Unicode 3.0 was released in February, 2000 , updated to Unicode 3.0.1 in August, 2001 , and later updated once again to Unicode 3.0.1 with Corrigendum. The previous version was Unicode 2.1 and the next version is Unicode 3.1.

Unicode 3.0.1 with Corrigendum

Unicode 3.0.1 with Corrigendum is defined by: The Unicode Standard, Version 3.0 (Reading, MA, Addison-Wesley, 2000. ISBN 0-201-61633-5) as amended by the Unicode 3.0.1 Update Notice (http://www.unicode.org/versions/Unicode3.0.1.html ), Corrigendum #1: UTF-8 Shortest Form (http://www.unicode.org/versions/corrigendum1.html ) and Corrigendum #2: Yod with Hiriq Normalization (http://www.unicode.org/versions/corrigendum2.html )

Corrigendum #1: UTF-8 Shortest Form states

The conformance clause C12 in The Unicode Standard, Version 3.0 forbids the generation of "non-shortest form" UTF-8, and forbids the interpretation of illegal sequences, but not the interpretation of "non-shortest form". Where software does interpret the non-shortest forms, security issues can arise.
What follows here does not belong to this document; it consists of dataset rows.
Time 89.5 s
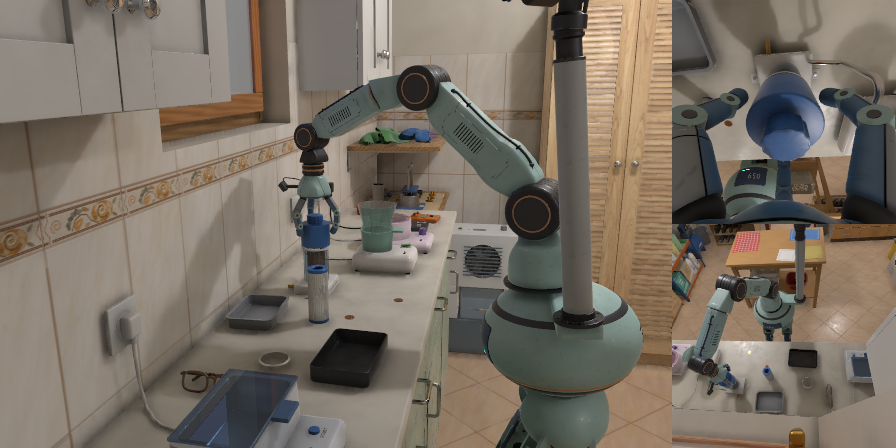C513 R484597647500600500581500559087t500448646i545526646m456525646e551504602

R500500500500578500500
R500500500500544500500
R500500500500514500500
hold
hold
For example:
  1. Process A performs security checks, but does not check for non-shortest forms.
  2. Process B accepts the byte sequence from process A, and transforms it into UTF-16 while interpreting non-shortest forms.
  3. The UTF-16 text may then contain characters that should have been filtered out by process A.
To address this issue, the Unicode Technical Committee has modified the definition of UTF-8 to forbid conformant implementations from interpreting non-shortest forms for BMP characters, and clarified some of the conformance clauses.
Corrigendum #2: Yod with Hiriq Normalization states :
In the production of the normalization tables for Unicode 3.0, the character U+FB1D Hebrew letter yod with hiriq was mistakenly omitted from Composition Exclusions . During the public review period, this mistake was reported, but the report was misinterpreted and thus overlooked. In Unicode 3.1 , this character is now included in Composition Exclusions.

Version 3.0.1

Version 3.0.1 is defined by: The Unicode Standard, Version 3.0 (Reading, MA, Addison-Wesley, 2000. ISBN 0-201-61633-5) as amended by the Unicode 3.0.1 Update Notice (http://www.unicode.org/versions/Unicode3.0.1.html ).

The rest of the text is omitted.